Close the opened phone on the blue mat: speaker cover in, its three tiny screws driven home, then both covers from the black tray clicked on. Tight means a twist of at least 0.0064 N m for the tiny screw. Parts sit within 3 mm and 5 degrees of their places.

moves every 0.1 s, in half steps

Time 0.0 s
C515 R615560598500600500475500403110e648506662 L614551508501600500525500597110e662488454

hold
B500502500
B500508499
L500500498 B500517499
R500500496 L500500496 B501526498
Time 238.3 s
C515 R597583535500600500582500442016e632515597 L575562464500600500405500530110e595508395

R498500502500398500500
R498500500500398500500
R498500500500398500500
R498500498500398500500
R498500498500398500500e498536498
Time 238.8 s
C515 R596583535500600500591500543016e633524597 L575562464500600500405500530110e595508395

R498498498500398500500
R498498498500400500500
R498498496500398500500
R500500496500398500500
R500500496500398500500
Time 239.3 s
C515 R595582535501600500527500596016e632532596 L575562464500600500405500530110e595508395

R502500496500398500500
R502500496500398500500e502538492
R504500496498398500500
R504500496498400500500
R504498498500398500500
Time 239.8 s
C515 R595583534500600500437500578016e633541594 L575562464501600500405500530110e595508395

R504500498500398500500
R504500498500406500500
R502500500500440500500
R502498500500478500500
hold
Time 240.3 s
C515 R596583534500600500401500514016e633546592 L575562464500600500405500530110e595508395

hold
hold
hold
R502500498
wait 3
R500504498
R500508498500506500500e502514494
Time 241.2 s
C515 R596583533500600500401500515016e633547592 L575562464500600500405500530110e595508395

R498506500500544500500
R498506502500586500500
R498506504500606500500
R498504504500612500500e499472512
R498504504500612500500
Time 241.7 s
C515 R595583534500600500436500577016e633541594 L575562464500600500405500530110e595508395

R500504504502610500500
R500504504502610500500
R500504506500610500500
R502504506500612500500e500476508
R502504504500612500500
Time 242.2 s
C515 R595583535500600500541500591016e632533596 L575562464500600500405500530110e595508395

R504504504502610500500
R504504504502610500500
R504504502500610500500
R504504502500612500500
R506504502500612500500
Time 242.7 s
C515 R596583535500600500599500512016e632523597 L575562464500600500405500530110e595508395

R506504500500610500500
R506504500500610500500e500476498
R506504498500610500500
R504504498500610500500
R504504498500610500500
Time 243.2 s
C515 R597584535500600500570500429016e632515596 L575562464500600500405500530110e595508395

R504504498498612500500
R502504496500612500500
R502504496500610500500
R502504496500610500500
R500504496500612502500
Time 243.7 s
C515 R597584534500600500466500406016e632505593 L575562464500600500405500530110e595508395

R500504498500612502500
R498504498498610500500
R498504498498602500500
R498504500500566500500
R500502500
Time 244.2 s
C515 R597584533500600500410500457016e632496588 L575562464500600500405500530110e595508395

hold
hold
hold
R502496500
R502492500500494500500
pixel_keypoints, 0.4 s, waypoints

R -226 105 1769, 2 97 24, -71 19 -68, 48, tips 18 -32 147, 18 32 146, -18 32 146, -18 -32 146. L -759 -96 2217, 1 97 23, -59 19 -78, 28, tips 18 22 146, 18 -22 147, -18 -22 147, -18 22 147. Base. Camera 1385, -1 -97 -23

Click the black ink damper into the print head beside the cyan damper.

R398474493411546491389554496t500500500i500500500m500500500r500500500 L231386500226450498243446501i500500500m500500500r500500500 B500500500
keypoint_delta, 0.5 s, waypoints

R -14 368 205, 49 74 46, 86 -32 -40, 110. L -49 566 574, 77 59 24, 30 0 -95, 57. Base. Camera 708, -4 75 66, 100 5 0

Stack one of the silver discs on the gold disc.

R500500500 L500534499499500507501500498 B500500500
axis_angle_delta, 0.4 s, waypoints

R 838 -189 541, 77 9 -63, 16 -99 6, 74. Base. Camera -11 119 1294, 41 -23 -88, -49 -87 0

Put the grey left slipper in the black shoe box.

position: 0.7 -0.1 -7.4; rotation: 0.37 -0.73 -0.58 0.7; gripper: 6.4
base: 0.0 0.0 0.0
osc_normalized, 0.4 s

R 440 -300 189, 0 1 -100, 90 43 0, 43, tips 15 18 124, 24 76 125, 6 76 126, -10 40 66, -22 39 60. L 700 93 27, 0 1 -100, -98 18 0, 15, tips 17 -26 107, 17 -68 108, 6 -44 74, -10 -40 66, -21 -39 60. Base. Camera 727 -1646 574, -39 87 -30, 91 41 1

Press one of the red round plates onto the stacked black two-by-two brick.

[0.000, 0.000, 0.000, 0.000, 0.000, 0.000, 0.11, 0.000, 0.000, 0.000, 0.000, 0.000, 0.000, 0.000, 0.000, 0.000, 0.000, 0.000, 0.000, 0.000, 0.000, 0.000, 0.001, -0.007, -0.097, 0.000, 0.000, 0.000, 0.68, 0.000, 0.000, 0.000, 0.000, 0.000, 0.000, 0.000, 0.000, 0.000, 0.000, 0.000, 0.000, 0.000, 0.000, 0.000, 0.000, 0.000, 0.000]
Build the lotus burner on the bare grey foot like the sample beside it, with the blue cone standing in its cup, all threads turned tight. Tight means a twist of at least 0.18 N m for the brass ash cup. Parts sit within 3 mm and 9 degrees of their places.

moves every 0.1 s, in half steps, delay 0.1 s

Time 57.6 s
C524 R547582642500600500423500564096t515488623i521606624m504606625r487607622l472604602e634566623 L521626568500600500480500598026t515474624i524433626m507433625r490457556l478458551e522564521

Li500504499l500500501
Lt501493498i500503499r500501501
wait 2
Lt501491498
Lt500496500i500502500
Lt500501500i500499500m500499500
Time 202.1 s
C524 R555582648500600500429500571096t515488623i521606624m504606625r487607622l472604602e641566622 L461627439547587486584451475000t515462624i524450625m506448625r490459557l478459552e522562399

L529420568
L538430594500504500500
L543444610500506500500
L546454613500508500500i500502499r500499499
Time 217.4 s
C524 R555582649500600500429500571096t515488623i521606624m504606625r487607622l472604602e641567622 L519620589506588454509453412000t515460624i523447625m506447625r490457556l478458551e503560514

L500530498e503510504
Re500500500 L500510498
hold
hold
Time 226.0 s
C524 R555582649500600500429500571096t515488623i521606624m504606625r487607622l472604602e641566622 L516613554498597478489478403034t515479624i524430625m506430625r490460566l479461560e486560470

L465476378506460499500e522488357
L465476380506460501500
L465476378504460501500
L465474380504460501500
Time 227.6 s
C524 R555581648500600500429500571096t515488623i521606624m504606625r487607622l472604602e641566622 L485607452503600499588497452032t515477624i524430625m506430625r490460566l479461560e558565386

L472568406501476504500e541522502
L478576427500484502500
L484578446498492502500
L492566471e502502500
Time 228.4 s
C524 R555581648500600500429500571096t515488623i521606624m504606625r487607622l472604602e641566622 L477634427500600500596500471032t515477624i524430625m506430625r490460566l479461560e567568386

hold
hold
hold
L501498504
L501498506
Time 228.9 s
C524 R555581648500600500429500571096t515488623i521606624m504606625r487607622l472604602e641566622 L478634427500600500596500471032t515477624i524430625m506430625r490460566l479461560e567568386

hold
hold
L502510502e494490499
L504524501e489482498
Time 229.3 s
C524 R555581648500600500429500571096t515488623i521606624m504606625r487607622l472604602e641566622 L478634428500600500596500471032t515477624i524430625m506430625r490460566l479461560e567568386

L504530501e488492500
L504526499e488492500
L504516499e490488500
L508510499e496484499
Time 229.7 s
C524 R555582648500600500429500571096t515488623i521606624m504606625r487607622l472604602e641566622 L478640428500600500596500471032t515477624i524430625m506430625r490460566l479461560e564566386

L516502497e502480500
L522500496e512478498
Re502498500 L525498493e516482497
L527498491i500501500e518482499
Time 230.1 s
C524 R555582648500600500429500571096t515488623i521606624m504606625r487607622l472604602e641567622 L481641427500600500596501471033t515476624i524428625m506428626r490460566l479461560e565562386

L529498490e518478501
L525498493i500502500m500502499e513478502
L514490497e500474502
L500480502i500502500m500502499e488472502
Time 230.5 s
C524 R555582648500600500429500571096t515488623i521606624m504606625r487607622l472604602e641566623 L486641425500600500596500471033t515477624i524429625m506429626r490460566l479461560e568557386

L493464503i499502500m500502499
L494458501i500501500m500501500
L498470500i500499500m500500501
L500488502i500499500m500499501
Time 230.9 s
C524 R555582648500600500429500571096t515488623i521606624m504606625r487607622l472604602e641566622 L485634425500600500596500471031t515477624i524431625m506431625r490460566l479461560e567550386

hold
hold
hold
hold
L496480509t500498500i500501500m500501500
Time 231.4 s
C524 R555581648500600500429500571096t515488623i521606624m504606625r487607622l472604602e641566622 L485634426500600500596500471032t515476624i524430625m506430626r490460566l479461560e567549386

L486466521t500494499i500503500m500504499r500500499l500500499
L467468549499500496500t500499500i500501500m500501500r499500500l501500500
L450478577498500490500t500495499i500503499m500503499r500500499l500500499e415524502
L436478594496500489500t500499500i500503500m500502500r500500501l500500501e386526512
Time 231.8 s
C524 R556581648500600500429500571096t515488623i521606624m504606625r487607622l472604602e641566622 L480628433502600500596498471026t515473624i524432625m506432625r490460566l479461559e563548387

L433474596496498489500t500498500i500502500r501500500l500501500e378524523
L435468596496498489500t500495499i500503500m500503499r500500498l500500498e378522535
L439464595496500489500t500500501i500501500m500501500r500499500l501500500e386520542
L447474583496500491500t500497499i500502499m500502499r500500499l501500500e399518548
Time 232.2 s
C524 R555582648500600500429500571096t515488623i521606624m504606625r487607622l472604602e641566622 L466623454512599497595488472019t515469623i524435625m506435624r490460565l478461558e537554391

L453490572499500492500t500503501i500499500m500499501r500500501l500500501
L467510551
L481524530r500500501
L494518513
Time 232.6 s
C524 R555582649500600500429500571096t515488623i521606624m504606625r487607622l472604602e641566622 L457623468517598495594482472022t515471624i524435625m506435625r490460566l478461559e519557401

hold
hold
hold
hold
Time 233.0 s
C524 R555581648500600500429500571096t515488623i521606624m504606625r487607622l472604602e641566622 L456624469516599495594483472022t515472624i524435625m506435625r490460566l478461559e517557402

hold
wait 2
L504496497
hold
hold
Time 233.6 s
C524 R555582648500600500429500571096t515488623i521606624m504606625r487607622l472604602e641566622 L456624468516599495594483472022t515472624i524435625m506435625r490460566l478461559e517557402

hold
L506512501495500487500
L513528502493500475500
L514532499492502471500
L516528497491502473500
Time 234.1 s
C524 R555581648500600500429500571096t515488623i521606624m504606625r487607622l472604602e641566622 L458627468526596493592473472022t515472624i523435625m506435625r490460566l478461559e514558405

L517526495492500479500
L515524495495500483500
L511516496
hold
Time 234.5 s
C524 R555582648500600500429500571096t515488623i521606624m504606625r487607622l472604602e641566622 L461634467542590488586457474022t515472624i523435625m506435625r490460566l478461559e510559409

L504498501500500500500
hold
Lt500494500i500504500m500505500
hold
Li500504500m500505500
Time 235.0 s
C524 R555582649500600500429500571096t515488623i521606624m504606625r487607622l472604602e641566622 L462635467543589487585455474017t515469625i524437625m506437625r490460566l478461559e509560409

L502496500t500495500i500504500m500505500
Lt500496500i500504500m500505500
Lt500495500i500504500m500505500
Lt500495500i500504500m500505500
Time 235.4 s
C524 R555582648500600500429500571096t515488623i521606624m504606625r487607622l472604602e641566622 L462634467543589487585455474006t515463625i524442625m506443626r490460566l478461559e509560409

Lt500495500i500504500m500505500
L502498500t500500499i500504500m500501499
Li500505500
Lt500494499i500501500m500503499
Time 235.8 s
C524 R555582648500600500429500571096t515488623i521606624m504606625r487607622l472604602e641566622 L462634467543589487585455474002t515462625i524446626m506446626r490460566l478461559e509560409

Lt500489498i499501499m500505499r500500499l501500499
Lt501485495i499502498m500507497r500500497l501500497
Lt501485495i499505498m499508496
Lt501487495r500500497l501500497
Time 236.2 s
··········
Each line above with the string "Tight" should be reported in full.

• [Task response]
Close the opened phone on the blue mat: speaker cover in, its three tiny screws driven home, then both covers from the black tray clicked on. Tight means a twist of at least 0.0064 N m for the tiny screw. Parts sit within 3 mm and 5 degrees of their places.
Build the lotus burner on the bare grey foot like the sample beside it, with the blue cone standing in its cup, all threads turned tight. Tight means a twist of at least 0.18 N m for the brass ash cup. Parts sit within 3 mm and 9 degrees of their places.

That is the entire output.